Önceki gün, 27 Aralık 1979 Afganistan'ın kızıl ordu tarafından işgalinin 30. yıldönümüydü. Bu ülkenin tam 30 yıldır kan ve ateşle yaşadığı imtihana bakarak bunca acıyı, sarsıntıyı, zulmü nasıl göğüsleyebildiklerine şaşmamak mümkün değil. Ne var ki Türkiye'nin hemen hemen aynı tarihten beri yaşadıklarına bakarsak, halkımızın bunlara nasıl "tahammül gösterdiği"ne hayret edecek çok insan vardır.
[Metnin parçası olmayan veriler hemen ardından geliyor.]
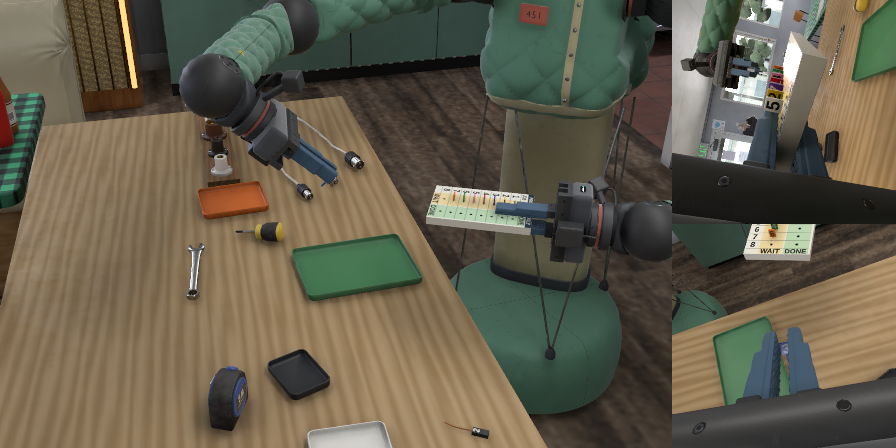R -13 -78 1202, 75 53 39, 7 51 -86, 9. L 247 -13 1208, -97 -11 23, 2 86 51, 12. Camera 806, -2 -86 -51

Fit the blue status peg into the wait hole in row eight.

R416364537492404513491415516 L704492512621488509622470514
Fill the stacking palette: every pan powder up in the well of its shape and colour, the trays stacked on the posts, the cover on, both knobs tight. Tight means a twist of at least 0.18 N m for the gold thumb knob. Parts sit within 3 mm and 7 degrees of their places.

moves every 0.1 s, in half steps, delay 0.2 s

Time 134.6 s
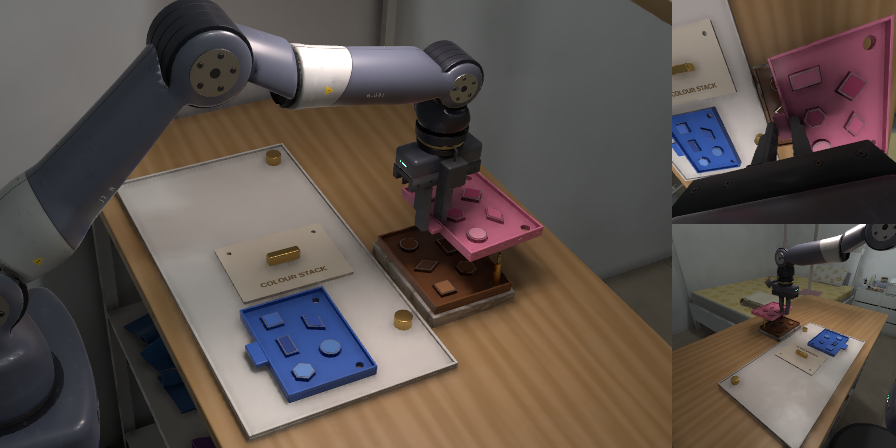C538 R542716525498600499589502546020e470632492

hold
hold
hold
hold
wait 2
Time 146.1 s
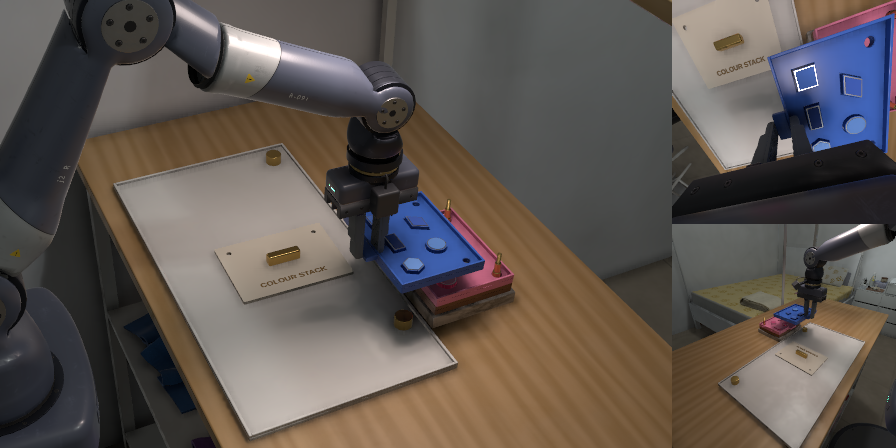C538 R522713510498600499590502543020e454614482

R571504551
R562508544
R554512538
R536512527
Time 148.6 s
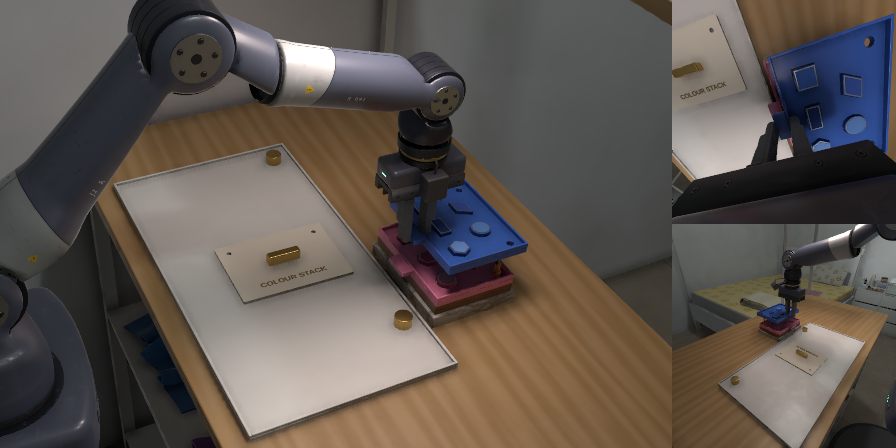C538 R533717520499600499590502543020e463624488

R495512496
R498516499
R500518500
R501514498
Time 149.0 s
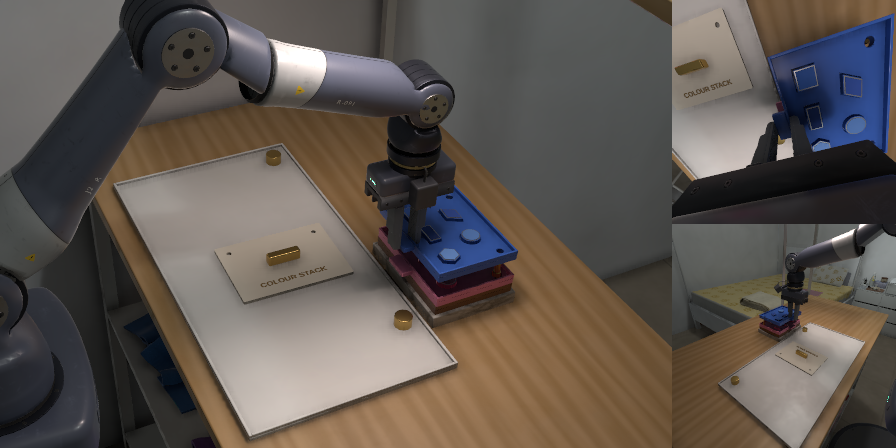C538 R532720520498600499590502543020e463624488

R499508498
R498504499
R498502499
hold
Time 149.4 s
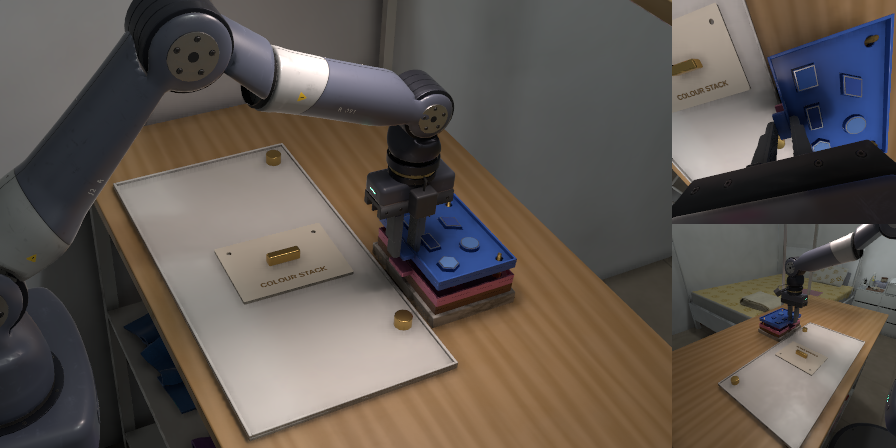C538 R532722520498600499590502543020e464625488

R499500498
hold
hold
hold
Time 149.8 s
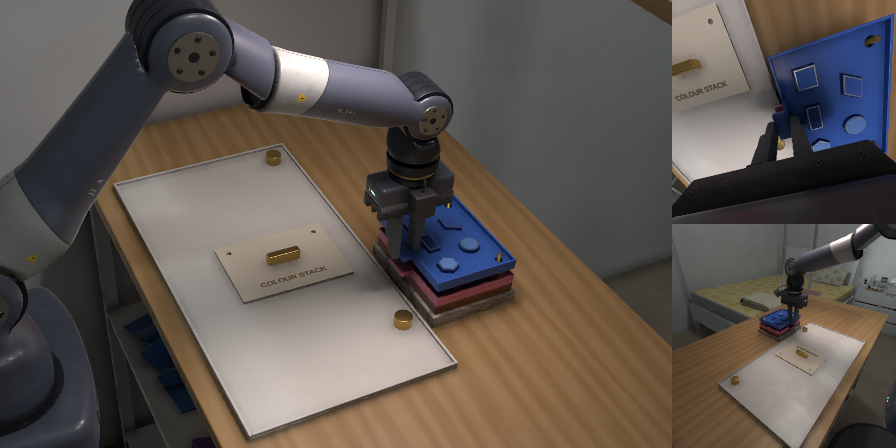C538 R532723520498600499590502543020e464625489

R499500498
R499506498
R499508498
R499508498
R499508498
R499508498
Sahi 12 Eylül darbesi ve sonrası yaşanan travmalar; Güneydoğu'da kıvılcımlanan olaylar, faili meçhullerden işkencelere, toplum mühendisliği adına inancını yaşamak isteyenlere uygulanan baskı, ayrımcılık … Uzun listenin sonuna gelindiği umudu ile karamsarlığın iç içe yaşandığı bir süreçte, gerilim anındayız.

"Kozmik oda"lara kadar giren sivil hakimler neyi deşifre ediyor? Kozmik odalar kimin mahrem bilgilerini saklıyor? Kozmik odalarda kime ve neye karşı işlenen suçun delilleri aranıyor?

Eğer bir memleketin en muhkem teşkilatına mensup elemanlar, bir suikast girişimi şüphesiyle yakalanıyorsa daha düşük profildeki teşkilata bu istihbaratı veren kim olabilir? Sırları kozmik odalarda saklananların, kağıda çizili krokilerle eyleme çıkmalarındaki tuhaflık neden önemsenmez?